I don't understand how you include or exclude the reference group from the analysis. Exclusion is clear in practical terms but wrong, because all exposure levels are relative to the reference level, which is by definition 1. Note that it is not the zero exposure that is 1 but the reference group. But inclusion is strange: the SE for the reference is 0, and you are using weights 1/SE?! What do you do in practice? If you give the reference SE some arbitrarily small number to avoid 1/0 error, you also force severe bias underestimating the uncertainty, which seems to be the case in some of your graphs.

I don't quite understand what you do in the offset part, so I cannot comment that.

A general comment: it is always useful to try and understand where the estimates came from.

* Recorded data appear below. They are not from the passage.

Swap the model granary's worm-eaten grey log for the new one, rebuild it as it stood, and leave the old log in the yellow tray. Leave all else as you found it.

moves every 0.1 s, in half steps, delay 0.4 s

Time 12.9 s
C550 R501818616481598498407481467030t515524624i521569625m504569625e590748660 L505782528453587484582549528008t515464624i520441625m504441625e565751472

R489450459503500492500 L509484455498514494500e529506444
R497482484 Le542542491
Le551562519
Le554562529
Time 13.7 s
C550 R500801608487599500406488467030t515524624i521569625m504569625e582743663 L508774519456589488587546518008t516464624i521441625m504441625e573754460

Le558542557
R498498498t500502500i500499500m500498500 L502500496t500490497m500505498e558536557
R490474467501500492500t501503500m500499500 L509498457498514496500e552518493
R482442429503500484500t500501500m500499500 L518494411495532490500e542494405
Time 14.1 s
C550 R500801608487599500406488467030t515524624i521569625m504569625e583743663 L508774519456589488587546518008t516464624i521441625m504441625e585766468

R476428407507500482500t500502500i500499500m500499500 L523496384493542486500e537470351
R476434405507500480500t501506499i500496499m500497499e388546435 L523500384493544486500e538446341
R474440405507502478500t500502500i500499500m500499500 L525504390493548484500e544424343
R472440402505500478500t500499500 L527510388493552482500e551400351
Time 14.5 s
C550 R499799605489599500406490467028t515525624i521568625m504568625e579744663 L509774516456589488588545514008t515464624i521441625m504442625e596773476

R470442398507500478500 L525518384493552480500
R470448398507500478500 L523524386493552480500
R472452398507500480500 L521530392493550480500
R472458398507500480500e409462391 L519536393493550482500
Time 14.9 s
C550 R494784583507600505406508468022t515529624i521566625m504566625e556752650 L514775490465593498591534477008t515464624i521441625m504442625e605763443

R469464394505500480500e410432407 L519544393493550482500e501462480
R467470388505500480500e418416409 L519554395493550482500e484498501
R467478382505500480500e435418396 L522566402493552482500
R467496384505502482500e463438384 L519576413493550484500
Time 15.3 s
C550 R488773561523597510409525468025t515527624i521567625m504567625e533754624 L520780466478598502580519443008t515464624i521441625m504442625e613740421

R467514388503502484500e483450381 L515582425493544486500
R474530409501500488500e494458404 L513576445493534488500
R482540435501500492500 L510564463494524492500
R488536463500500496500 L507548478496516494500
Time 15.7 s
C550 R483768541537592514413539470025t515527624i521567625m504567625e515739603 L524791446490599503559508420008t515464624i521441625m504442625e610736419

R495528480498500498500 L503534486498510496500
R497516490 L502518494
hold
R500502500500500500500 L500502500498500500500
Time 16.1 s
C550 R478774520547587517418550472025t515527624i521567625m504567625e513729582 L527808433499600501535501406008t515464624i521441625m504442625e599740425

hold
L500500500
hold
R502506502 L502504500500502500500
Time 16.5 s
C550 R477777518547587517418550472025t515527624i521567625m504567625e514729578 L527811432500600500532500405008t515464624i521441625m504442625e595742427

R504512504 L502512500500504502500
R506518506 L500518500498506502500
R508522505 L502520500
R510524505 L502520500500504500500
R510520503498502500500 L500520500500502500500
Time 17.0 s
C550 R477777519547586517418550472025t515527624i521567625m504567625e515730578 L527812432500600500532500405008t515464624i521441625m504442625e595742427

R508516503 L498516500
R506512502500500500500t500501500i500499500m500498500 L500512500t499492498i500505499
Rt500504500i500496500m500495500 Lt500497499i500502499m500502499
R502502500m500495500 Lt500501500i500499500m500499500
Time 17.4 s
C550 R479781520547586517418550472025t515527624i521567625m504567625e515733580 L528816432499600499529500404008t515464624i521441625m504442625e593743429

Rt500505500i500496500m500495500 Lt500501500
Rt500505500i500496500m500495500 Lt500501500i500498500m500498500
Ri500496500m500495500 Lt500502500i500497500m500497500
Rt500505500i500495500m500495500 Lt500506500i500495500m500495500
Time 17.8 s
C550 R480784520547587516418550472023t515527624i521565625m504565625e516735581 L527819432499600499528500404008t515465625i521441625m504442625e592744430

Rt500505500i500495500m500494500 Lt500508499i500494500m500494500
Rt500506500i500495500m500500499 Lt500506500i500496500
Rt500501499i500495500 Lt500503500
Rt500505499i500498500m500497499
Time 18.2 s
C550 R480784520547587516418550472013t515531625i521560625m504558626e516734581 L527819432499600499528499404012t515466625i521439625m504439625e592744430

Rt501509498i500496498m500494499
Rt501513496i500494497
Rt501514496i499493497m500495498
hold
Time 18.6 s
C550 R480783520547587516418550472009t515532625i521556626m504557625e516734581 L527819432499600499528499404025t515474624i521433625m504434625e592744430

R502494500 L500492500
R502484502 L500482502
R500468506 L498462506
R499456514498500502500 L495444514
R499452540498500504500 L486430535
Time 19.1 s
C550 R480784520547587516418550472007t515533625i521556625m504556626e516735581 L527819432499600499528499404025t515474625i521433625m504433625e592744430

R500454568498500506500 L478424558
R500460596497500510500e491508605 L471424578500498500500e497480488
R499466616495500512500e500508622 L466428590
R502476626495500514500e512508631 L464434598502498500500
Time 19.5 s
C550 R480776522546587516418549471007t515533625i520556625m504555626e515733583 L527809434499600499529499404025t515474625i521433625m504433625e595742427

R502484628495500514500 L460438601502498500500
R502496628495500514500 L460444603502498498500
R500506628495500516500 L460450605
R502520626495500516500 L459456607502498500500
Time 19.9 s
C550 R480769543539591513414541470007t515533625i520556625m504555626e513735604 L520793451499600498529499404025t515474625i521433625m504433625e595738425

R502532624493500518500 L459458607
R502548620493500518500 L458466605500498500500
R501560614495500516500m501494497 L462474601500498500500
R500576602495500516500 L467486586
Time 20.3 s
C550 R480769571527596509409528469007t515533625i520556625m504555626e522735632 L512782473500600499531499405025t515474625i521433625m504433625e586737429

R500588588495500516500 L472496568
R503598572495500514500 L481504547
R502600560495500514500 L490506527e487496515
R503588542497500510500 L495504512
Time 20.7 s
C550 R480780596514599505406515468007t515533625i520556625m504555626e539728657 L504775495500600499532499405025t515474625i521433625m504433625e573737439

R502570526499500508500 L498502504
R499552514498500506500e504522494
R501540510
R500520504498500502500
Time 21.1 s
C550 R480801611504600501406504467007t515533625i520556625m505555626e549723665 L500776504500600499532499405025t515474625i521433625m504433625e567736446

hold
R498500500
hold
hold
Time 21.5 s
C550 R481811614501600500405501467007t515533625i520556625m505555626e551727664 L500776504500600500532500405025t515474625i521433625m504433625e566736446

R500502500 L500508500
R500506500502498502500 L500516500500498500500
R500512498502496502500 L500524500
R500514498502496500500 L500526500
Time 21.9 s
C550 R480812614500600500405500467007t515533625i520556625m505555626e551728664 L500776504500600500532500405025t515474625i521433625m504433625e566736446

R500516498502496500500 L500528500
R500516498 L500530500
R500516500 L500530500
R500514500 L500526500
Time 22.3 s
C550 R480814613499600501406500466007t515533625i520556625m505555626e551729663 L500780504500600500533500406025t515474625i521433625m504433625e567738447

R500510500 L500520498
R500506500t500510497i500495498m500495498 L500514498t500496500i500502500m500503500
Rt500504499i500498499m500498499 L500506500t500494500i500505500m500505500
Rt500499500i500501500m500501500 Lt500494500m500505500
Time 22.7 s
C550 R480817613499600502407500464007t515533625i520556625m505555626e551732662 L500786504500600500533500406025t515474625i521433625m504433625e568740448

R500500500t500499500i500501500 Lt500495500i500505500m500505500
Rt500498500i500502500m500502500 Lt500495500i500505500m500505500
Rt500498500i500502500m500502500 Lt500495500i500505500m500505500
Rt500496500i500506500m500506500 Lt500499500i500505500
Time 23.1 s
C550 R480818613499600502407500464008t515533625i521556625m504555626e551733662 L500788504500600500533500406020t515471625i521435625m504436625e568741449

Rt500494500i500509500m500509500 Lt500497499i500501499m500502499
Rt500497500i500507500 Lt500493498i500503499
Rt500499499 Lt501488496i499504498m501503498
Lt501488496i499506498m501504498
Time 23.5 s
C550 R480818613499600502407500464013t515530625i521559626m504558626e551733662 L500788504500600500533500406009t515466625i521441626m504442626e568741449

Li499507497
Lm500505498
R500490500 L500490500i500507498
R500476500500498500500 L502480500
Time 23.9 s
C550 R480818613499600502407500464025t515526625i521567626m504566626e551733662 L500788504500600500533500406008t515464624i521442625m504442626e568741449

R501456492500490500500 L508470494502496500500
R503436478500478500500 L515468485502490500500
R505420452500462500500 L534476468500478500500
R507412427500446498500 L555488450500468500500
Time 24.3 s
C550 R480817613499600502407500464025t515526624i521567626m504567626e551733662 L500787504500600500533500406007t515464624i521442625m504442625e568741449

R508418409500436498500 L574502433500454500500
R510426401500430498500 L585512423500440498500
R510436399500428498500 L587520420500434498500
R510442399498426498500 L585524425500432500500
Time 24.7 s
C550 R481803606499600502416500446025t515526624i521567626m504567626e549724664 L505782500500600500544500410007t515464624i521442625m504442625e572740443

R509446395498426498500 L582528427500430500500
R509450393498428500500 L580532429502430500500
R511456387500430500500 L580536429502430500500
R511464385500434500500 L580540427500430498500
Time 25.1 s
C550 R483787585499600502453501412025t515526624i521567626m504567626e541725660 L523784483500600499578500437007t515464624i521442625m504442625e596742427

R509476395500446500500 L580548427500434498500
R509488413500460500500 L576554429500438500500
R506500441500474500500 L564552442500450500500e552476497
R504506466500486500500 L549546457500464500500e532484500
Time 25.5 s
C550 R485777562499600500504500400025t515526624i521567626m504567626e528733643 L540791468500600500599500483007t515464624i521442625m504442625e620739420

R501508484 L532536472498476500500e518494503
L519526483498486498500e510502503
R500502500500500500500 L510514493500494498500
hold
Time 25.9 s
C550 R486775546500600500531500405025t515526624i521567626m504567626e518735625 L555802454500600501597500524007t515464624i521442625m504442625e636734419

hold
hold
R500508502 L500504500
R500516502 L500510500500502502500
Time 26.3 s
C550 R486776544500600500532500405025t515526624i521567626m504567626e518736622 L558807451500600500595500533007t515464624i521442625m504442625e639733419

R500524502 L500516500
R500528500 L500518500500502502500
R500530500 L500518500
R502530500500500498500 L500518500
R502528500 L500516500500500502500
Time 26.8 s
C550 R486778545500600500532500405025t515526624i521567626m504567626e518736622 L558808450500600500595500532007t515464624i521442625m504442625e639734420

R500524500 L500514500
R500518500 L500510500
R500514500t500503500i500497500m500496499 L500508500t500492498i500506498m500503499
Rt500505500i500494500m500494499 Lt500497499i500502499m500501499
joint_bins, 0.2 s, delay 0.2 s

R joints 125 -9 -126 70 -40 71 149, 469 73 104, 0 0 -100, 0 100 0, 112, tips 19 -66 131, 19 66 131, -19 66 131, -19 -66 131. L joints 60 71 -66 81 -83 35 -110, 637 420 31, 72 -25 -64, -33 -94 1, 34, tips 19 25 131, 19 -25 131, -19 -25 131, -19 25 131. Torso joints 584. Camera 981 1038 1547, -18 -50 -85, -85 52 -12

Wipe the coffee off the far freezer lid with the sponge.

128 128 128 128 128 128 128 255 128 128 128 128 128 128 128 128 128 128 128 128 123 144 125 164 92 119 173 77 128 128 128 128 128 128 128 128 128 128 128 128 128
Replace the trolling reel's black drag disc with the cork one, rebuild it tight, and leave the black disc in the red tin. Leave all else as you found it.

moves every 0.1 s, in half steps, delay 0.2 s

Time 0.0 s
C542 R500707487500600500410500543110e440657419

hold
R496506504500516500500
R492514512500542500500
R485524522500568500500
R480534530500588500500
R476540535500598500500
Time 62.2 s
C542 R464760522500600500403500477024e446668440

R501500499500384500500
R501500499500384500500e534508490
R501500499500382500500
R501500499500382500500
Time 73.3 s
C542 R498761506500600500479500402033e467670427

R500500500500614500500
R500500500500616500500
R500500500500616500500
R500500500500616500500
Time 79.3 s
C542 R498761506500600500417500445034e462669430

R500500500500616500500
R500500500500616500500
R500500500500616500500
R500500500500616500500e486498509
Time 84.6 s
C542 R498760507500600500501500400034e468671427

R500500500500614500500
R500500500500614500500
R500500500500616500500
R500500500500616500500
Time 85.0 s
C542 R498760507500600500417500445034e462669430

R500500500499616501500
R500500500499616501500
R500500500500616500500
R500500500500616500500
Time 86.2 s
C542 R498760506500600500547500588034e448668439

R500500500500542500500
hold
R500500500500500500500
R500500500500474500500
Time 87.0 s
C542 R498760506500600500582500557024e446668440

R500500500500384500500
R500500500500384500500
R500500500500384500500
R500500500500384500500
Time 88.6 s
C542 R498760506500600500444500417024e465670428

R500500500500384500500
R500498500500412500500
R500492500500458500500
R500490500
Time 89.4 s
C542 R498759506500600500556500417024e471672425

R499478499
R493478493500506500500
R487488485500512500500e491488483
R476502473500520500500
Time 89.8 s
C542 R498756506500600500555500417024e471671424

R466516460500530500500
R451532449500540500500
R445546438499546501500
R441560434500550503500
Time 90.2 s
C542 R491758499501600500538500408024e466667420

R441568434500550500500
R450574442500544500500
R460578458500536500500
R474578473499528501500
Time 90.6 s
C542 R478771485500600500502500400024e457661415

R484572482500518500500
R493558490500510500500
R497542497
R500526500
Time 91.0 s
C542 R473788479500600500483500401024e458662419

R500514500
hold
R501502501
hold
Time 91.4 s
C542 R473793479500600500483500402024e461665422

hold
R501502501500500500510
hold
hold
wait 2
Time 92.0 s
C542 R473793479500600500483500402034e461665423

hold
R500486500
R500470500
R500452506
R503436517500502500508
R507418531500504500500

In this case, a model like this was assumed:

log(p(x)/(1-p(x)) ~ a + b(x)
where p(x) is the probability of disease at exposure level x, a is the background, and b is the risk coefficient. The OR reported is defined as
log(OR) = log(p(x)/(1-p(x)) / (p(r)/(1-p(r)))) = log(p(x)/(1-p(x))) - log(p(r)/(1-p(r)))
where r is the reference exposure. In other words
log(OR) ~ (a + b(x)) - (a + b(r)) = b(x) - b(r) and the background risk a cancels out.

If the ecposure-response function is linear, this is straightforward, because the function b(x) is simply b*x and the last equation reduces to

log(OR) ~ b*(x - r) 

Now if you want to and can assume linearity with your particular data, you can estimate b by simply using the three ORs from the publication and weighting them by 1/SE, and you get something like b = 0.12 / uT. The b is then used to draw a curve OR = exp(b*(x-r)) (which results in OR = 1 at the reference dose level, but as I said, the question about what is a reference is an arbitrary decision, so you can as well draw the curve OR = exp(b*x) which has the value (0,1). Note that the selection of reference is done AFTER the regression, so it does not affect the critical parameter b.